On the basis of the above definitions, it can be assumed that thermal comfort is not a state of physical condition of a person, but a state of mind (Toy and Kántor 2017). The definition of thermal comfort remains open to what constitutes a state of mind or satisfaction but emphasizes that the assessment of comfort is a cognitive process involving many aspects arising from physical, physiological, psychological, and other factors (Lin and Deng 2008).

Research on the different sensation of indoor temperature in women and men has so far been conducted by Wang (2006). Wang made research on thermal conditions and thermal comfort in residential buildings in Harbin, northeast of China, carried out on 120 people in winter, showed that men have a slightly different sensation of temperature in the room than women. Men are also less sensitive to temperature variations in the room than women. According to Wang (2006), the most appropriate and comfortable and neutral operative temperature for men was lower by 1.1 °C than for women.

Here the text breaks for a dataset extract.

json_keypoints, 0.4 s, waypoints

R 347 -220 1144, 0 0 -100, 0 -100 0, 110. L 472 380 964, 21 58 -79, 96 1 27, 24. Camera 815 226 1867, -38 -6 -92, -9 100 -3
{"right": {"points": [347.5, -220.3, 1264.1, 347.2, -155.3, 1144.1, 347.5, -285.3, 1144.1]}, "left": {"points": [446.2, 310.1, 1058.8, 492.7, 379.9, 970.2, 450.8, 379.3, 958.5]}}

Due to the fact that there are very few similar results of the research depending on gender and seasons presented in the literature (we only got to one scientific publication by Wang (2006), an experiment was carried out, the results of which are presented in this publication. The presented in the current study results concern young people performing intellectual work.

The aim of the publication is to analyze the results of declared perceived temperature tests in the room depending on the gender, the season and indoor and outdoor temperature conditions.

This work analyzes the results of tests conducted on a sample of 396 students. The research was conducted in winter and spring, in northeastern Poland in a temperate climate.

The perceived temperature calculation (tfc) defines what thermal sensation will occur in people in given weather conditions.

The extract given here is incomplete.